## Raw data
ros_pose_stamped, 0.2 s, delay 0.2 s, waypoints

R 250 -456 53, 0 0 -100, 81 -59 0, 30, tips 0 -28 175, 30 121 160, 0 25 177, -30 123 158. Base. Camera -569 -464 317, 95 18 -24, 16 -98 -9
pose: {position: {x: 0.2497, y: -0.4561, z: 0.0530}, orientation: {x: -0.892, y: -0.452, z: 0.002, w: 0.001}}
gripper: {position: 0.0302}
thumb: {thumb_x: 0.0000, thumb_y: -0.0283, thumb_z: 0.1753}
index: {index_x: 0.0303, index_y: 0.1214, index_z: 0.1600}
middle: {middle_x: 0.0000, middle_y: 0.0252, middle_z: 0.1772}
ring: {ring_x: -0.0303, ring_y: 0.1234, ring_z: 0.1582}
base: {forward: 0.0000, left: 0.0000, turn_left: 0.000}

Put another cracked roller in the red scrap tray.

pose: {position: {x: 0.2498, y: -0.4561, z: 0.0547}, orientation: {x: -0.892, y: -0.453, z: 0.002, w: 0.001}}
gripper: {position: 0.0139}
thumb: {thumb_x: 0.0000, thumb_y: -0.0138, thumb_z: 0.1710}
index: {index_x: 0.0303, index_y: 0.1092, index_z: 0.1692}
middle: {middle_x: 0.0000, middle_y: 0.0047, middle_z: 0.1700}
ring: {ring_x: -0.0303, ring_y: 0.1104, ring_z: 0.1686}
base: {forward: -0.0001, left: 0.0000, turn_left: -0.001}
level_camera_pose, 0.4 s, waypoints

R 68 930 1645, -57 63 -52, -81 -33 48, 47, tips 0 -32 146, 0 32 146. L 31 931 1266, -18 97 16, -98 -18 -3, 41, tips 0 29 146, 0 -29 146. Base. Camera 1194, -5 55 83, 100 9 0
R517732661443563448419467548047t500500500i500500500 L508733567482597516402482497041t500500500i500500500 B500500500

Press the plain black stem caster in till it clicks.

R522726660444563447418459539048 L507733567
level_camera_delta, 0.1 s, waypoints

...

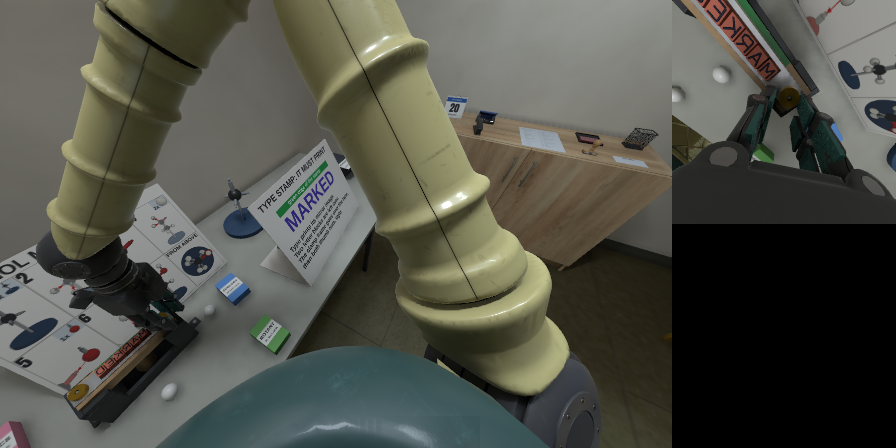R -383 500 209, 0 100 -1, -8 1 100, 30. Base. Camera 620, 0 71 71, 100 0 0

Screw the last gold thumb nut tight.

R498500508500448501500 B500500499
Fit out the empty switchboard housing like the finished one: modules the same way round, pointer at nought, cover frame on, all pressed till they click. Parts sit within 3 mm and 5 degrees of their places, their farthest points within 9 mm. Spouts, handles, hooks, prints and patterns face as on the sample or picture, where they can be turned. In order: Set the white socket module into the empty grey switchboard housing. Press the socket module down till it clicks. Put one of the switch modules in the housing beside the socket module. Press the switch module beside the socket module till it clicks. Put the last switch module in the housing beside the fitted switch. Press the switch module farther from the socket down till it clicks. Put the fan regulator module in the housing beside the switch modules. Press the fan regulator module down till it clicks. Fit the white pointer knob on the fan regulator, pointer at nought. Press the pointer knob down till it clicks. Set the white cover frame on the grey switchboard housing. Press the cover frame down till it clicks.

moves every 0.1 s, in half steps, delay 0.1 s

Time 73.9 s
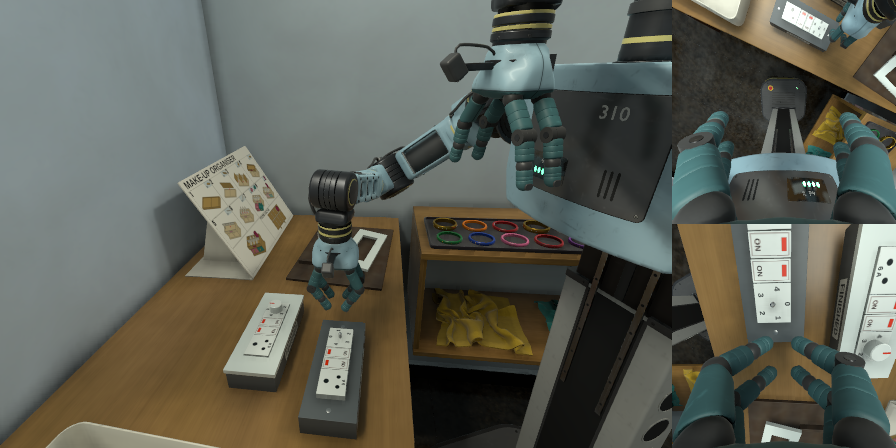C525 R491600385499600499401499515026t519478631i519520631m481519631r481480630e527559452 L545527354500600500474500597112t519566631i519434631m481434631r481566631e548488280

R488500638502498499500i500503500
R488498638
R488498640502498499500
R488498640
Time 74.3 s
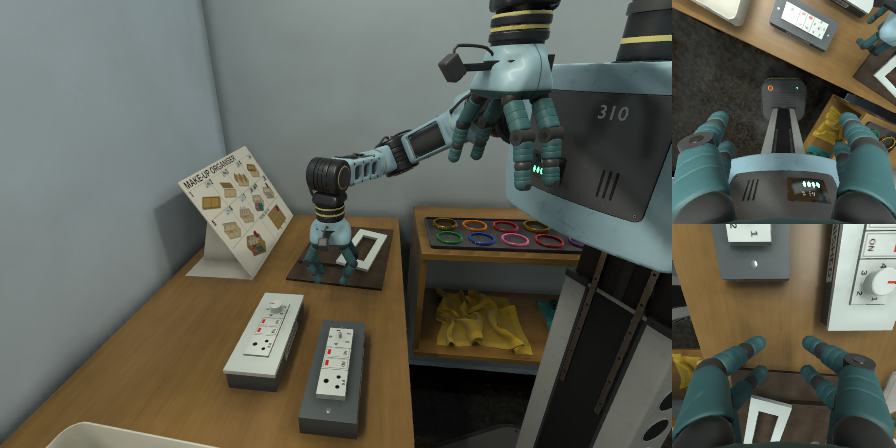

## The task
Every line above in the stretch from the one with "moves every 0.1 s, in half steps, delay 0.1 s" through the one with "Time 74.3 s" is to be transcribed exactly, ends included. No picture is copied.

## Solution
moves every 0.1 s, in half steps, delay 0.1 s

Time 73.9 s
C525 R491600385499600499401499515026t519478631i519520631m481519631r481480630e527559452 L545527354500600500474500597112t519566631i519434631m481434631r481566631e548488280

R488500638502498499500i500503500
R488498638
R488498640502498499500
R488498640
Time 74.3 s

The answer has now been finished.